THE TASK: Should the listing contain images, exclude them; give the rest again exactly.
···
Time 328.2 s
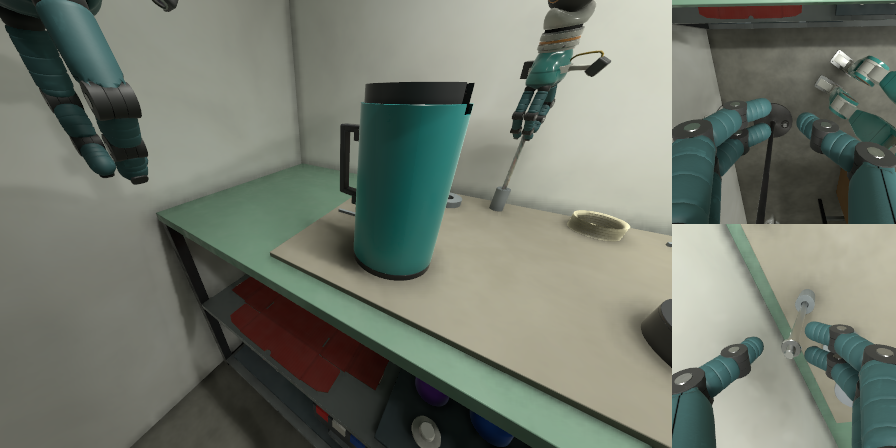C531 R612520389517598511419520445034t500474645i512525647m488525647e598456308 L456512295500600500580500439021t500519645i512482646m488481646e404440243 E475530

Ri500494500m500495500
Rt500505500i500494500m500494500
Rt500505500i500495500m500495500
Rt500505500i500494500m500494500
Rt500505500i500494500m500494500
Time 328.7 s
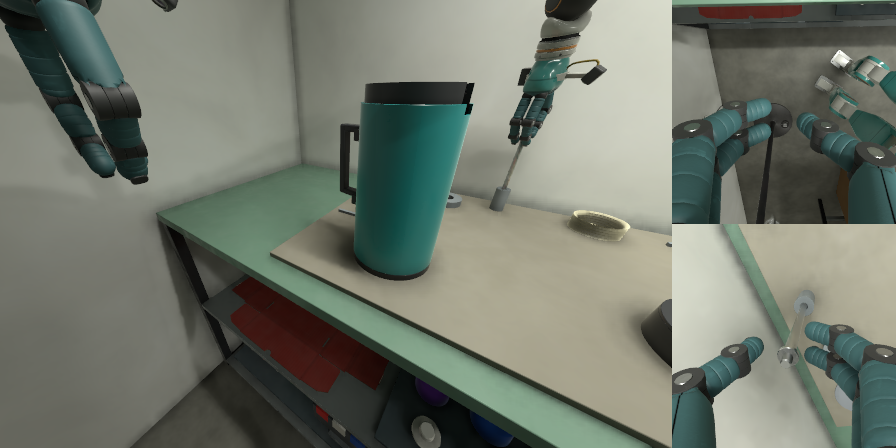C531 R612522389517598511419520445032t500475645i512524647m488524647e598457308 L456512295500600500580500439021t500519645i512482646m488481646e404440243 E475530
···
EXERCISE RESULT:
Time 328.2 s
C531 R612520389517598511419520445034t500474645i512525647m488525647e598456308 L456512295500600500580500439021t500519645i512482646m488481646e404440243 E475530

Ri500494500m500495500
Rt500505500i500494500m500494500
Rt500505500i500495500m500495500
Rt500505500i500494500m500494500
Rt500505500i500494500m500494500
Time 328.7 s
C531 R612522389517598511419520445032t500475645i512524647m488524647e598457308 L456512295500600500580500439021t500519645i512482646m488481646e404440243 E475530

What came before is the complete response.